Après la fin de la guerre Riefenstahl a fait tout son possible pour forger son passé à partir de zéro, niant avoir rejoint le nazisme ou, lorsqu’on lui insistait, minimisant sa responsabilité (« nous étions tous des nazis en Allemagne » a-t-elle répété lors d’une interview télévisée) et se réinventer enfin comme documentariste et photographe (dans les années 1960 en Afrique chez les Nouba du Soudan).

Une des photos du film Riefenstahl : le réalisateur et Adolf Hitler.

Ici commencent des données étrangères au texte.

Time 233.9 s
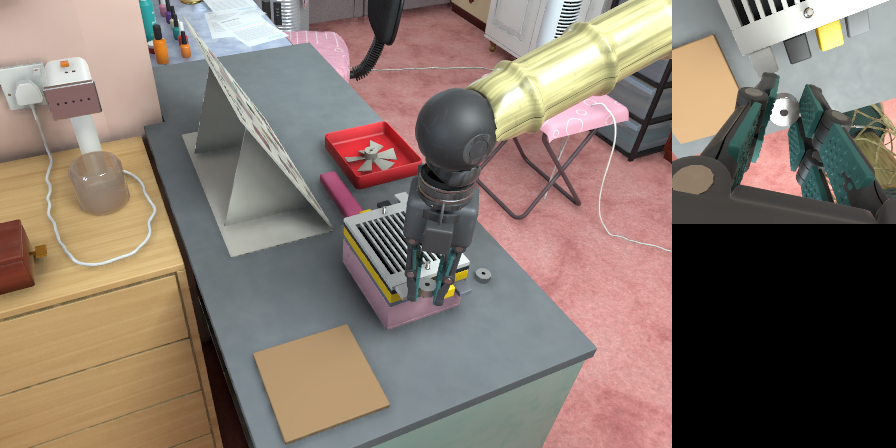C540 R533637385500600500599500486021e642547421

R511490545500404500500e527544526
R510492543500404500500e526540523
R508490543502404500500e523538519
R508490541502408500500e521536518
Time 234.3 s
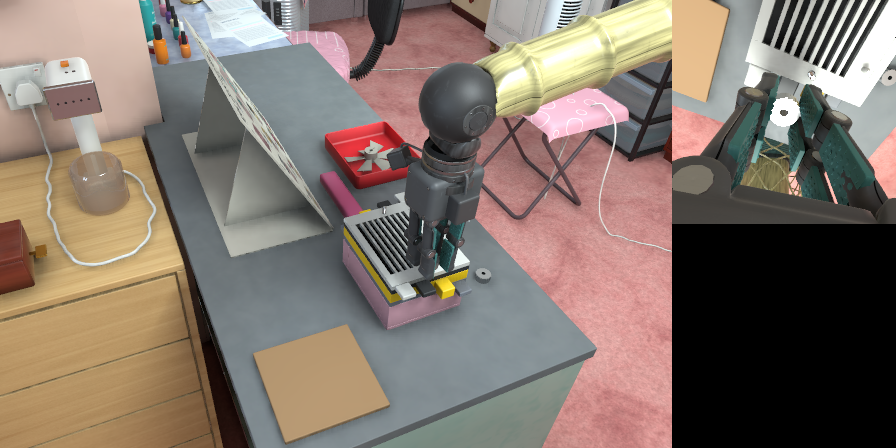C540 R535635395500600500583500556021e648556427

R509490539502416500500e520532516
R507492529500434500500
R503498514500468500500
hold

De plus, cela s’est produit pendant la phase de dénazification en Allemagne jugé quatre fois et toujours acquitté. La motivation ? Elle n’avait pas directement participé aux activités visant à l’extermination (Riefenstahl soutiendra en effet qu’elle n’en a jamais eu connaissance et qu’elle n’a connu la solution finale qu’à la fin de la guerre). Le documentaire projeté aujourd’hui à Venise hors compétition montre comment le réalisateur était au courant de la décision du Reich d’exterminer les Juifs et comment, au moins une fois, cela fut la cause directe d’un massacre.

L’une des conversations enregistrées révèle ensuite comment Riefenstahl a continué à entretenir des relations avec l’architecte du Reich Albert Speer qui, contrairement à elle, a écopé de vingt ans de prison. A sa sortie, il s’est retrouvé lui aussi, comme tout le monde, saints et pécheurs, dans les salons de télévision. Riefenstahl lui demanda un jour combien il demandait pour les invités et il répondit en citant une somme assez modeste. Elle répond que pour moins de 5 000 dollars, elle ne bougera pas de chez elle. Capacité extraordinaire à gérer son imageloin d’être clair malgré les efforts.

Le sens esthétique de Leni Riefenstahl

Mais ce qui frappe douloureusement dans le film et dans l’histoire de Leni Riefenstahl, c’est l’étendue de son talentmis au service de la pire des causes et de la plus atroce des machines de propagande. Dans une scène où le réalisateur est au ralenti Olympieexplique avec enthousiasme à ceux qui le filment quelles décisions ont été prises à l’époque pour créer les plans les plus spectaculaires du film, les défilés filmés d’en haut à bord d’un petit avion, mouvements de caméra pour accompagner le flux de la foule. Beau, impeccable, innovant pour l’époque. Nous le voyons maintenant. Mais malheureusement, elle l’a toujours su.